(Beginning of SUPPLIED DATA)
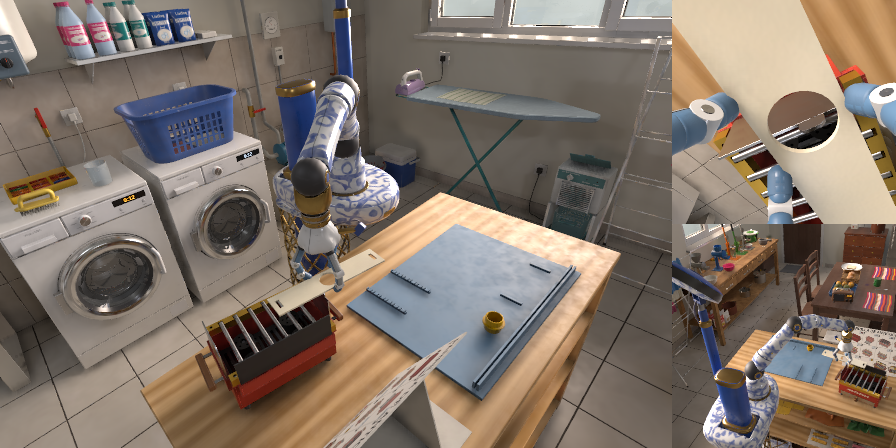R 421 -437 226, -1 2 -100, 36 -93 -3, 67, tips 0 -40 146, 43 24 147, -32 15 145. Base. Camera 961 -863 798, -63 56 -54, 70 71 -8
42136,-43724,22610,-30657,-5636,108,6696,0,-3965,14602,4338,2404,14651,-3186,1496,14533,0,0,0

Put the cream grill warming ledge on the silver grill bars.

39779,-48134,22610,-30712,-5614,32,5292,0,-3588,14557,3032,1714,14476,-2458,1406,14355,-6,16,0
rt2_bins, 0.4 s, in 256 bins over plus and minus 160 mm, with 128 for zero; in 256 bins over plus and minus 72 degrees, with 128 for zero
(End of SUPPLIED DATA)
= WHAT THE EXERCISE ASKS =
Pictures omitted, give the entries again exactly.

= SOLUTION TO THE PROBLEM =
R 421 -437 226, -1 2 -100, 36 -93 -3, 67, tips 0 -40 146, 43 24 147, -32 15 145. Base. Camera 961 -863 798, -63 56 -54, 70 71 -8
42136,-43724,22610,-30657,-5636,108,6696,0,-3965,14602,4338,2404,14651,-3186,1496,14533,0,0,0

Put the cream grill warming ledge on the silver grill bars.

39779,-48134,22610,-30712,-5614,32,5292,0,-3588,14557,3032,1714,14476,-2458,1406,14355,-6,16,0
rt2_bins, 0.4 s, in 256 bins over plus and minus 160 mm, with 128 for zero; in 256 bins over plus and minus 72 degrees, with 128 for zero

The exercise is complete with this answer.